Back at home, Shanti has laid the guilt trip on thick for poor Maya and persuaded her that her marriage to Chandrakant will best facilitate Heera’s and Jagat’s hopes and dreams. And Chandrakant, when he finally gets a look at poor sad Maya, is smitten.
Not for the first time I reflect that the mournful sound of the shehnai suits Indian movie weddings perfectly. As Jagat speeds home on the train, dreaming of her, Maya marries Chandrakant.
Heartbroken, Jagat allows himself to be married off to poor Usha in short order as well, with the unfortunate Maya (now Usha’s sister-in-law) expected to help the bride get ready, and to participate in the ceremony.
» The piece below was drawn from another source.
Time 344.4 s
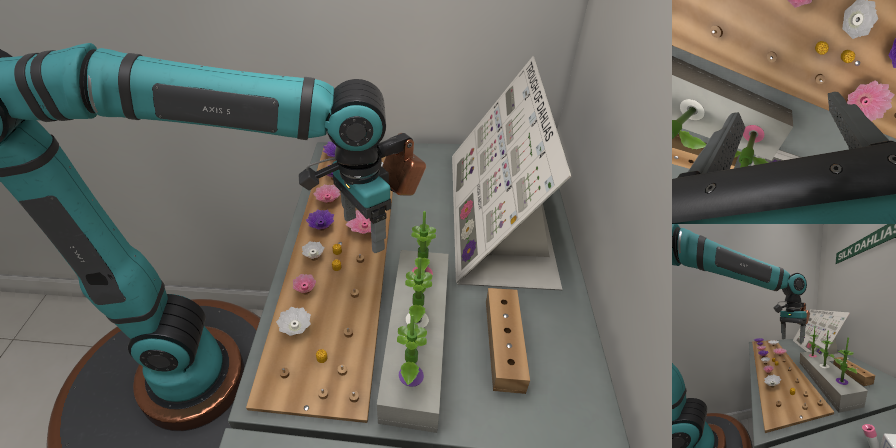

Salt in the wounds, parents, salt in the wounds!
Ramla, who has left Bombay to follow Jagat home, arrives just in time to witness all the misery:
which includes Maya’s dropping of the offering plate during the ceremony.
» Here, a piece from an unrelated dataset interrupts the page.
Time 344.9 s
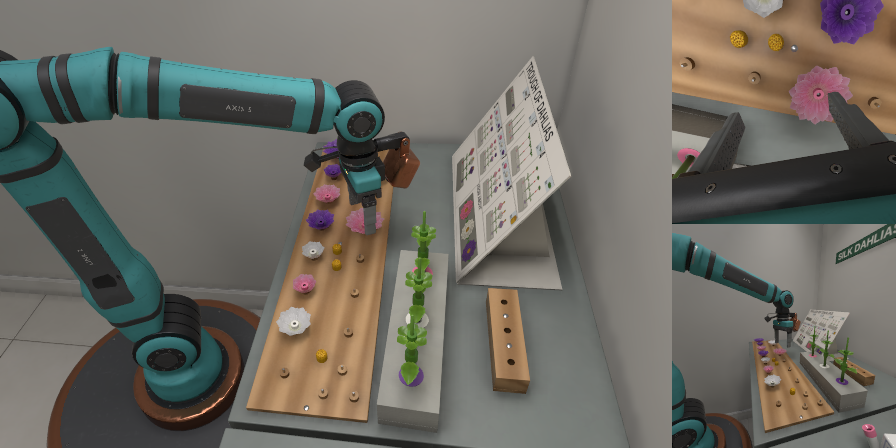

I think to myself that the truly bad omen was Shanti and Heera ignoring the wishes of their children. Khair. Motilal discovers that Ramla has followed Jagat, and he rushes after them with murder in his heart. Chandrakant and Usha each confront their unhappy spouses as a thunderstorm engulfs the town with torrential rain and lightning, reflecting the tumult in the hearts and minds of its occupants.
What will happen now? Will Motilal discover that Jagat loves Maya and not Ramla? Can any good come from any of this? Will our poor sobbing college student from the prelude be saved from Maya’s and Jagat’s fates?
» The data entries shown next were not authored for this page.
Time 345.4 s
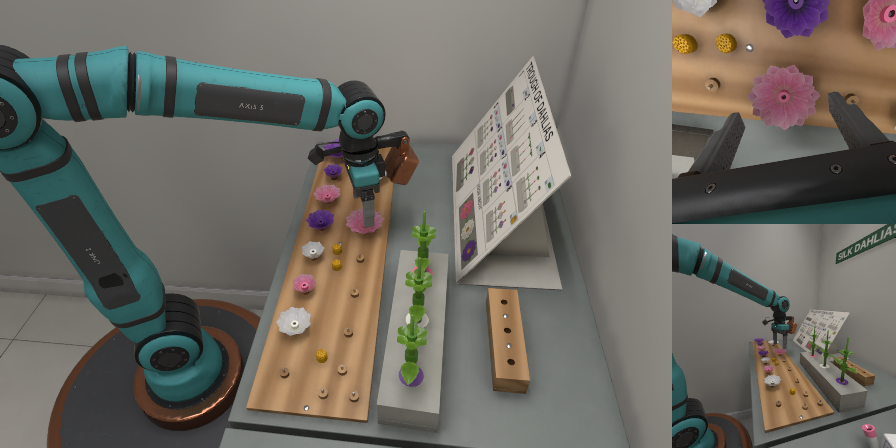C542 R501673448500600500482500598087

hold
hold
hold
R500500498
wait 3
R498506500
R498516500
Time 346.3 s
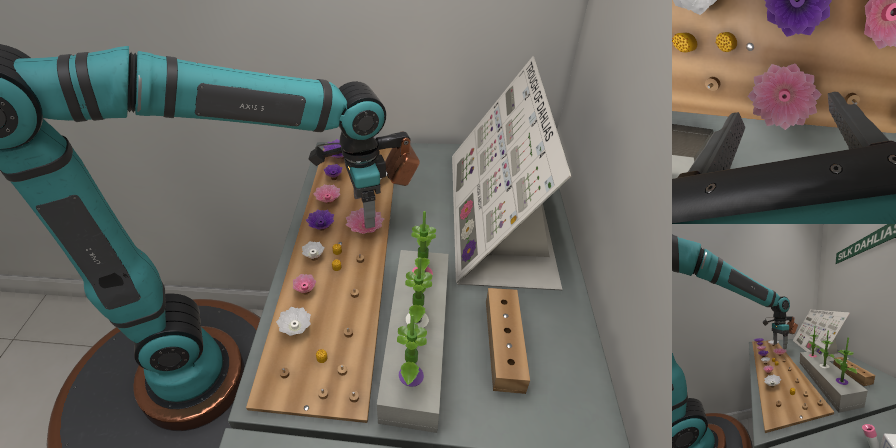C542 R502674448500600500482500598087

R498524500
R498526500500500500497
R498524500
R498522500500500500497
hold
Despite its many sorrows, this is a very watchable and enjoyable film. There are many sweet little details and moments which carry the story along. Besides the aforementioned art deco sets and costumes and the glimpses of 1937 Bombay streets, I particularly enjoyed the interactions between the “modern” Ramla and her friends and their musical interludes. The acting is fairly stilted as is typical of the era, but the characters are three-dimensional and largely sympathetic: even when their actions are those that I would never condone, the reasons behind them are explained and contextualized. I was invested enough in them and their lives that the supremely dramatic denouement of events had me riveted. I highly recommend it, especially since you can watch it with subtitles for free!
Hooray for the internet, something those involved in the making of this film probably never dreamed would exist!